Zhang Ke, Chen Yufang, Feng Chenglong, Xiang Xinhao, Zhang Xiaoqing, Dai Ying, Niu Wenxin
Translational Research Center, Shanghai Yangzhi Rehabilitation Hospital, School of Medicine, Tongji University, Shanghai 201619, China.
School of Physics Science and Engineering, Tongji University, Shanghai 200092, China.
Comput Methods Programs Biomed. 2025 Apr;261:108648. doi: 10.1016/j.cmpb.2025.108648. Epub 2025 Feb 7.
Patients with spinal cord injury (SCI), are prone to pressure injury (PI) in the soft tissues of buttocks. Early prediction of PI holds the potential to reduce the occurrence and progression of PI. This study proposes a machine learning model to predict soft tissue stress/strain and evaluate PI risk in SCI patients.
Based on the standard database from parametric models of buttock, the biomechanical response of soft tissues and risk factors affecting PI were analyzed. A comprehensive assessment of multiple machine-learning methods was performed to predict the risk of PI, the selected optimal model is explained locally and globally using Shapley additive explanations (SHAP).
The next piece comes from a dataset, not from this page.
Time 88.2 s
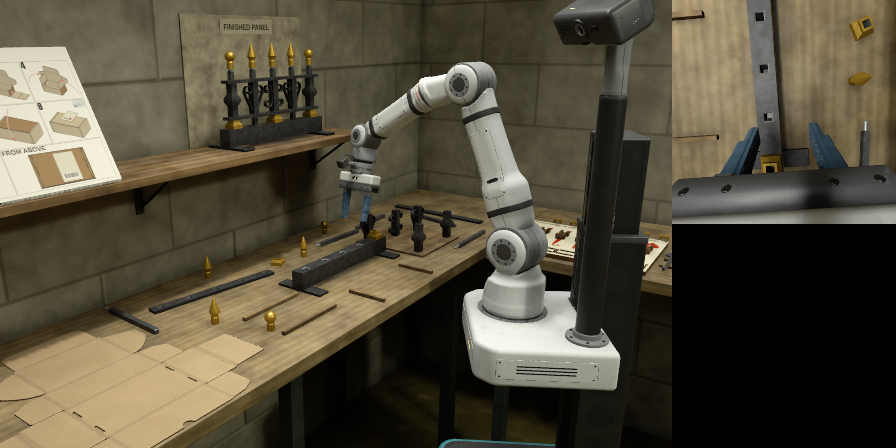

The proposed hybrid model for predicting PI consists of a backpropagation neural network and Extreme Gradient Boosting, performed the coefficient of determination (R) of 0.977.
The model exhibits accurate performance which may be considered as the ideal method for predicting PI. Furthermore, it can be used with other health-monitoring equipment to improve the quality of patients with SCI or other dysfunctional diseases.
脊髓损伤(SCI)患者臀部软组织易发生压疮(PI)。早期预测压疮有可能减少其发生和进展。本研究提出一种机器学习模型,用于预测SCI患者的软组织应力/应变并评估压疮风险。
基于臀部参数模型的标准数据库,分析软组织的生物力学响应及影响压疮的危险因素。对多种机器学习方法进行综合评估以预测压疮风险,使用Shapley加法解释(SHAP)对所选最优模型进行局部和全局解释。
所提出的用于预测压疮的混合模型由反向传播神经网络和极端梯度提升组成,决定系数(R)为0.977。
该模型表现出准确的性能,可被视为预测压疮的理想方法。此外,它可与其他健康监测设备配合使用,以提高SCI或其他功能障碍性疾病患者的生活质量。